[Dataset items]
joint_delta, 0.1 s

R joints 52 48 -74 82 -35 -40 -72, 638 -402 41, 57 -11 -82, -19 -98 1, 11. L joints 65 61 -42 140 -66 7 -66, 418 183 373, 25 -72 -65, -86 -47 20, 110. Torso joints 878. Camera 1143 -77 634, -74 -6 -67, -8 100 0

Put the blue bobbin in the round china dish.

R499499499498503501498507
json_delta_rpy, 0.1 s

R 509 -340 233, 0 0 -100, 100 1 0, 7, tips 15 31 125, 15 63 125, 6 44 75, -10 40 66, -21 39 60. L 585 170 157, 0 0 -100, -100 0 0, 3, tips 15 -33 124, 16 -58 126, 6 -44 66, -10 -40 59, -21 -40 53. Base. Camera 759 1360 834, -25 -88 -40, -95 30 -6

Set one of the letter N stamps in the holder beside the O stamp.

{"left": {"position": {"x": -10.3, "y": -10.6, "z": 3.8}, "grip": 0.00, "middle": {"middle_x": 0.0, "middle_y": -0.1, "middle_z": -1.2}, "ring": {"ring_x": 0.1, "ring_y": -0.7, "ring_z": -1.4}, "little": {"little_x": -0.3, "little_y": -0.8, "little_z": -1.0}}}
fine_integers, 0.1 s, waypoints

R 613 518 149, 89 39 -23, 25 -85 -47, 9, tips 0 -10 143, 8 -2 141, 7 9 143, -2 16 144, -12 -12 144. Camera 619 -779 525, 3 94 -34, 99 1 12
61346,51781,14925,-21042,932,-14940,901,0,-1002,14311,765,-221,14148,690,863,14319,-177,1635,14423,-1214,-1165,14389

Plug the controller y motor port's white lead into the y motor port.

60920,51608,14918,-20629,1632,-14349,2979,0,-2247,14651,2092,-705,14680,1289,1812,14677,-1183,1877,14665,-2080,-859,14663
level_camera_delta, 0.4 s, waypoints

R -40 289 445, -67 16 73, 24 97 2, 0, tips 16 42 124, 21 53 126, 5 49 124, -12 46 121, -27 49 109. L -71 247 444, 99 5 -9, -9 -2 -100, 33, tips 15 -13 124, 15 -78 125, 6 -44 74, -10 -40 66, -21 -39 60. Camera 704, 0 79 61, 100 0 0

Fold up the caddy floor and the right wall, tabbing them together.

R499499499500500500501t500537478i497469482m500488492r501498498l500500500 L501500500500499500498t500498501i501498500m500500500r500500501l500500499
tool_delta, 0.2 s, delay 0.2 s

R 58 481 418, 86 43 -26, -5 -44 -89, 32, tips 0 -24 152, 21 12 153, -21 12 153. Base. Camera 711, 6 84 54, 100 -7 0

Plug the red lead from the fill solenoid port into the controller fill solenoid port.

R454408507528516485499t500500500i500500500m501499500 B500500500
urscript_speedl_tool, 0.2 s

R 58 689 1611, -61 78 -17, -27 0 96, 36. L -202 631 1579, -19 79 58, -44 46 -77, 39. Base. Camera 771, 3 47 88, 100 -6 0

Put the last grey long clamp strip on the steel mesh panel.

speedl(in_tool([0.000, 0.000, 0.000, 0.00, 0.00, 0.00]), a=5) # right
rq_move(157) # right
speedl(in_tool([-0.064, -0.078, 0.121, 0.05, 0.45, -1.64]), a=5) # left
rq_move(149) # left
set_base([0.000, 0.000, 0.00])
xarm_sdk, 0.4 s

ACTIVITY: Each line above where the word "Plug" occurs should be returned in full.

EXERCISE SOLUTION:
Plug the controller y motor port's white lead into the y motor port.
Plug the red lead from the fill solenoid port into the controller fill solenoid port.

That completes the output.